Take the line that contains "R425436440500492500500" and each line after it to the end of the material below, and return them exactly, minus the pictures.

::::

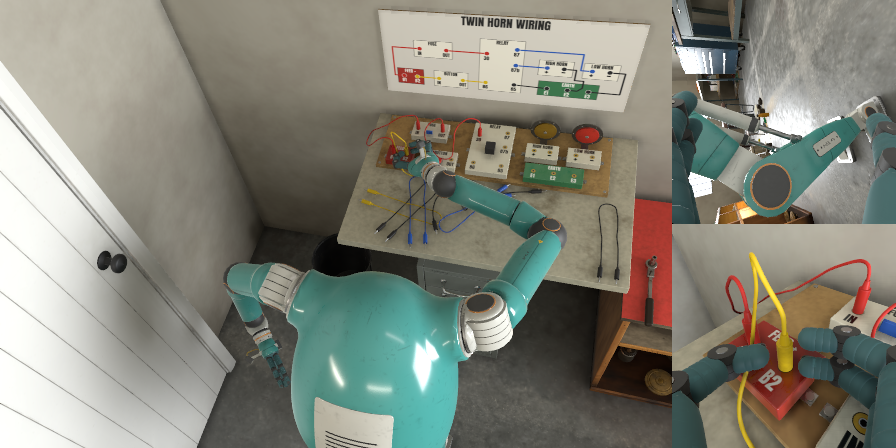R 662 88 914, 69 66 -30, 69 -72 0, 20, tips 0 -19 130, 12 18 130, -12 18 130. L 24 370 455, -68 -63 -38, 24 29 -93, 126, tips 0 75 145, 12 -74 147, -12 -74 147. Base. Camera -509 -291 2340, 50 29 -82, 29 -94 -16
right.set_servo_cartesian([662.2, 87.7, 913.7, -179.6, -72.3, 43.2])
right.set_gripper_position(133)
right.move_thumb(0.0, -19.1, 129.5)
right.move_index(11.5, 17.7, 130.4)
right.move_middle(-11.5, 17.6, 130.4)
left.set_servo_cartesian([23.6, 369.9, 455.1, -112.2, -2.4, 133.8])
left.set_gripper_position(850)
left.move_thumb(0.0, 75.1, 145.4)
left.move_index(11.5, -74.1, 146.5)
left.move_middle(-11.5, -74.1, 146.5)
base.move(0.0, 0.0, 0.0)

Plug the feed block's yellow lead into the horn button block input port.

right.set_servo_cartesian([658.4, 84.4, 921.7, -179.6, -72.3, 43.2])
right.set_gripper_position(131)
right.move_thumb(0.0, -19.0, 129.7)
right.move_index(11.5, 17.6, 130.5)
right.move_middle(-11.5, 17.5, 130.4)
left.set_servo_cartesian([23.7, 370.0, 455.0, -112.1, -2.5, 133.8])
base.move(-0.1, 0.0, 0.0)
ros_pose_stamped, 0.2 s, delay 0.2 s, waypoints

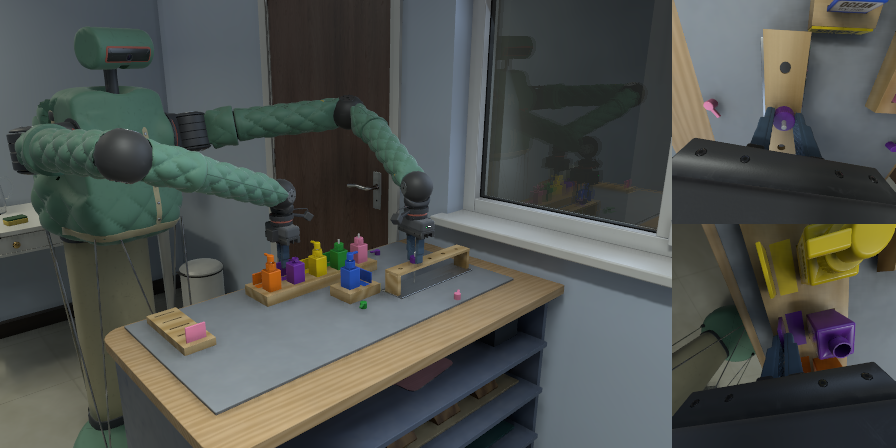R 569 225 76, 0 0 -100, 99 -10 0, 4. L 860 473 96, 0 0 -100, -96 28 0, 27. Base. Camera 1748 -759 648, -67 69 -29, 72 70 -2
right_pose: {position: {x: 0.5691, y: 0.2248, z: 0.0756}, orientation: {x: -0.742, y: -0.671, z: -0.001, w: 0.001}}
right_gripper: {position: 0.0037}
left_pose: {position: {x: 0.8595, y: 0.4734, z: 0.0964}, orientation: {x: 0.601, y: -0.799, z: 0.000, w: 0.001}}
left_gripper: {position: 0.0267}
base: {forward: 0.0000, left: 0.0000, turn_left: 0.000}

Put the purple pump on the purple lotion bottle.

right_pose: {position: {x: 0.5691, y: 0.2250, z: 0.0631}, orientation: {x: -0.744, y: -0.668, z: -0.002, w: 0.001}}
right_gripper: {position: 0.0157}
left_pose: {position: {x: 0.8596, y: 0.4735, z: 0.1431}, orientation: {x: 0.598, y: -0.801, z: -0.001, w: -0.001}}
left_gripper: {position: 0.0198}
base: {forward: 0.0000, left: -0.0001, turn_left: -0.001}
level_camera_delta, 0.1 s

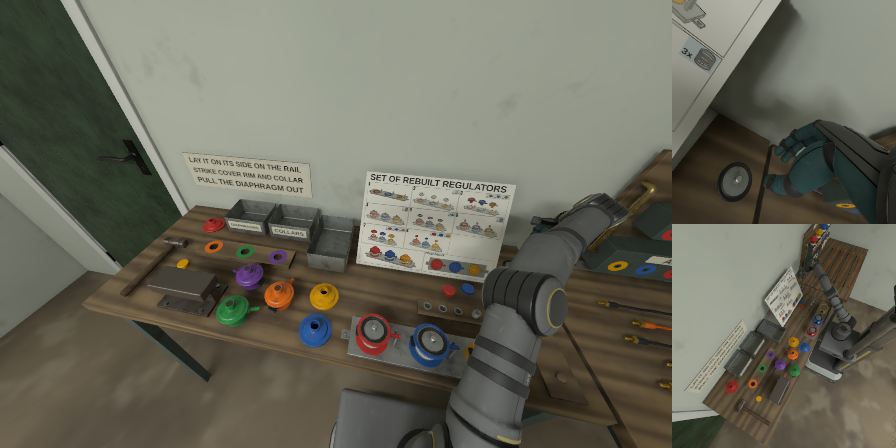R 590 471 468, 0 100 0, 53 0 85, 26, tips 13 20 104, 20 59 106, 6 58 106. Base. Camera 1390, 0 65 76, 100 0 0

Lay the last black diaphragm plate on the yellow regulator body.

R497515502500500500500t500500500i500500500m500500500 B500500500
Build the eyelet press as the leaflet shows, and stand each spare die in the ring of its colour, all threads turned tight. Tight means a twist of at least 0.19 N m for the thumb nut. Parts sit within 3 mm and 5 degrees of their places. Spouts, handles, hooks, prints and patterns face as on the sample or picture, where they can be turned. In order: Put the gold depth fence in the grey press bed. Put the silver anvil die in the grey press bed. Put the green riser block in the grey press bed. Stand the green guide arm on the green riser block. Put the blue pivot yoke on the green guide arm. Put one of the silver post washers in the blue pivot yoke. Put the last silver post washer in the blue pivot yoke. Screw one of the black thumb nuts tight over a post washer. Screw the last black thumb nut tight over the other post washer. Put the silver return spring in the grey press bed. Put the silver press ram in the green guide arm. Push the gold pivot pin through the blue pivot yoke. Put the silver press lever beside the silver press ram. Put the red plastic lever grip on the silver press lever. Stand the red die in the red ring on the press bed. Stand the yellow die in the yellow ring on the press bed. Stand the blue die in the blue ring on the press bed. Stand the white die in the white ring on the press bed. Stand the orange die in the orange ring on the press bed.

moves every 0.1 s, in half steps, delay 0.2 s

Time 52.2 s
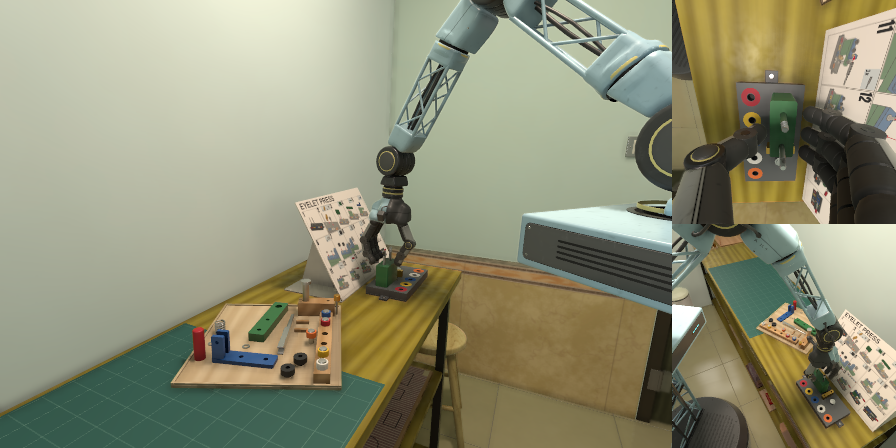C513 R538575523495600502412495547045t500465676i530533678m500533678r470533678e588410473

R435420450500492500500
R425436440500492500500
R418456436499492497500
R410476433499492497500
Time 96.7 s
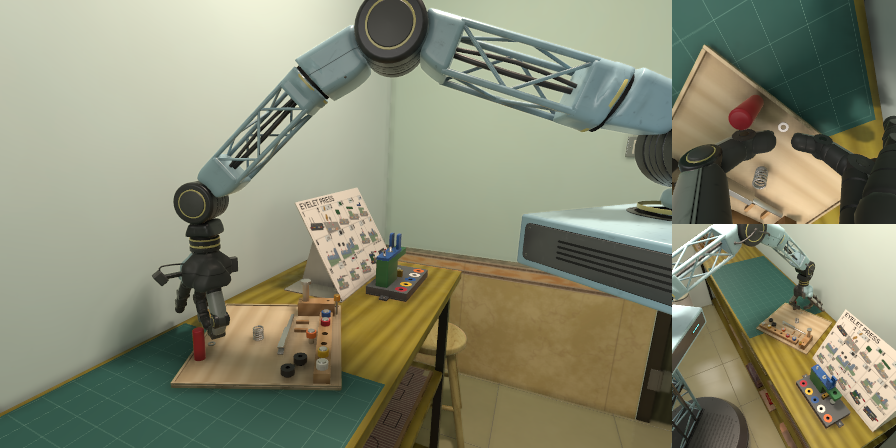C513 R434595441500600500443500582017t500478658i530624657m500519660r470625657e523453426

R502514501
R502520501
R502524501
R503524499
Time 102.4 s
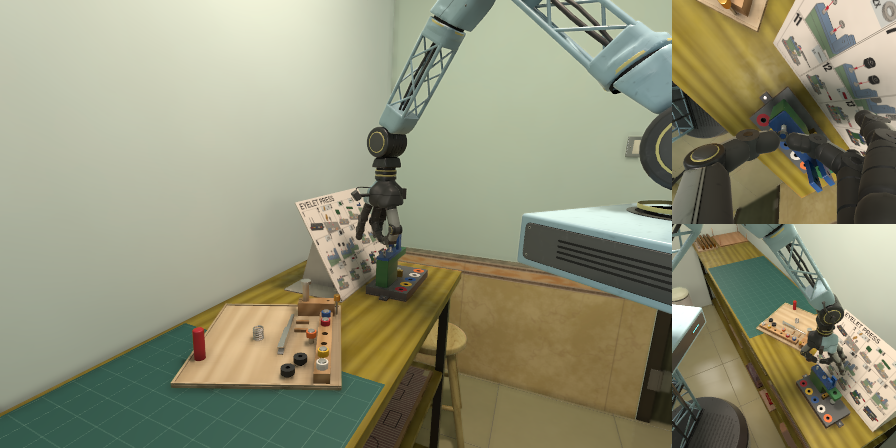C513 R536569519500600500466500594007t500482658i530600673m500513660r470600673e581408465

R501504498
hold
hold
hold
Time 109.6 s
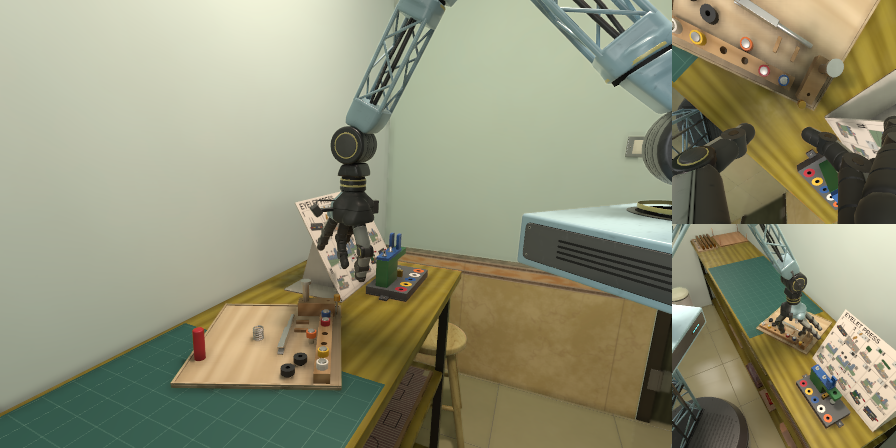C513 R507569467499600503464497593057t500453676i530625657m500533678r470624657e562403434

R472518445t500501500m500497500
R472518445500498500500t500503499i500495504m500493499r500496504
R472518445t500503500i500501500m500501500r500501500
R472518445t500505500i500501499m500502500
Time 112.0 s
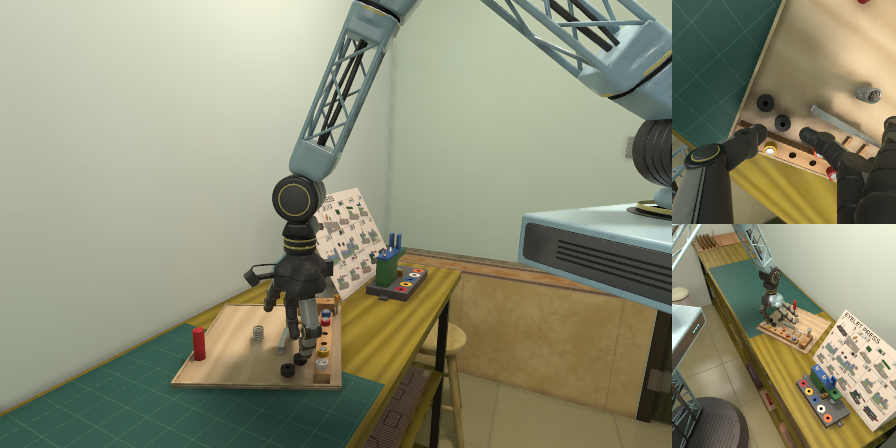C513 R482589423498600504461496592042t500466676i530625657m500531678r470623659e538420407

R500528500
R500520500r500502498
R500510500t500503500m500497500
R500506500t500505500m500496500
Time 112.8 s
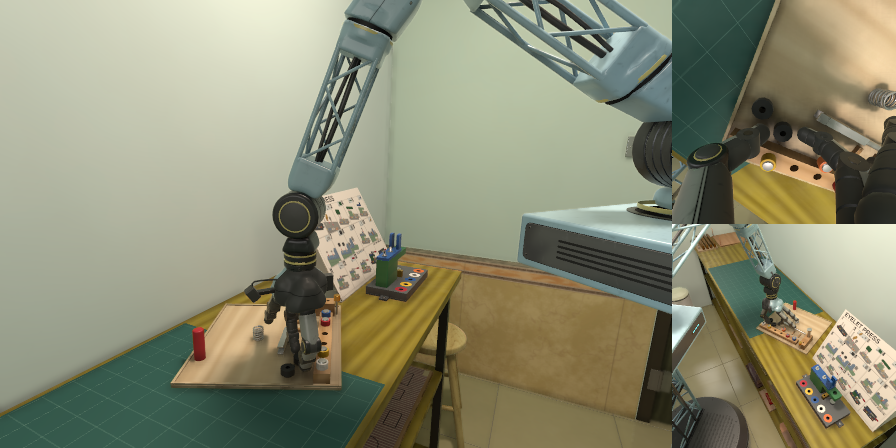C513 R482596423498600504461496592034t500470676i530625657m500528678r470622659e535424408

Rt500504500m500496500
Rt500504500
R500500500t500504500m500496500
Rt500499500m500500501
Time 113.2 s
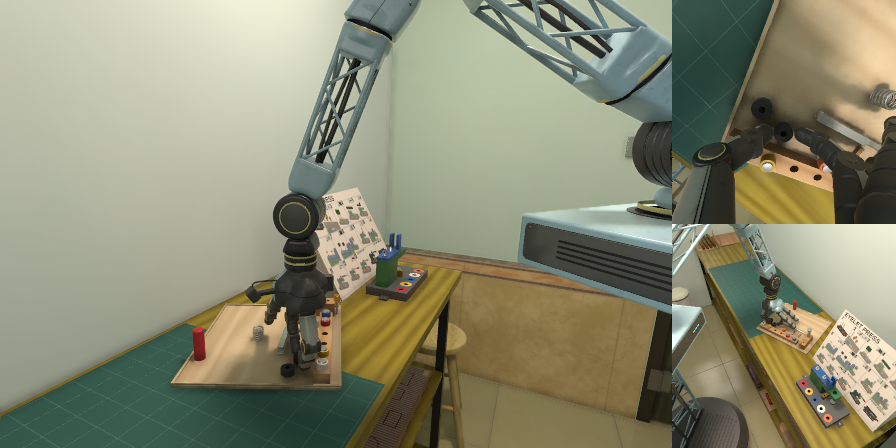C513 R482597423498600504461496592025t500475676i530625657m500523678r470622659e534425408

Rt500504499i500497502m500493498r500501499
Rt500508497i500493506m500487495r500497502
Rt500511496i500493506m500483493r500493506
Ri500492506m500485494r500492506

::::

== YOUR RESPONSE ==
R425436440500492500500
R418456436499492497500
R410476433499492497500
Time 96.7 s
C513 R434595441500600500443500582017t500478658i530624657m500519660r470625657e523453426

R502514501
R502520501
R502524501
R503524499
Time 102.4 s
C513 R536569519500600500466500594007t500482658i530600673m500513660r470600673e581408465

R501504498
hold
hold
hold
Time 109.6 s
C513 R507569467499600503464497593057t500453676i530625657m500533678r470624657e562403434

R472518445t500501500m500497500
R472518445500498500500t500503499i500495504m500493499r500496504
R472518445t500503500i500501500m500501500r500501500
R472518445t500505500i500501499m500502500
Time 112.0 s
C513 R482589423498600504461496592042t500466676i530625657m500531678r470623659e538420407

R500528500
R500520500r500502498
R500510500t500503500m500497500
R500506500t500505500m500496500
Time 112.8 s
C513 R482596423498600504461496592034t500470676i530625657m500528678r470622659e535424408

Rt500504500m500496500
Rt500504500
R500500500t500504500m500496500
Rt500499500m500500501
Time 113.2 s
C513 R482597423498600504461496592025t500475676i530625657m500523678r470622659e534425408

Rt500504499i500497502m500493498r500501499
Rt500508497i500493506m500487495r500497502
Rt500511496i500493506m500483493r500493506
Ri500492506m500485494r500492506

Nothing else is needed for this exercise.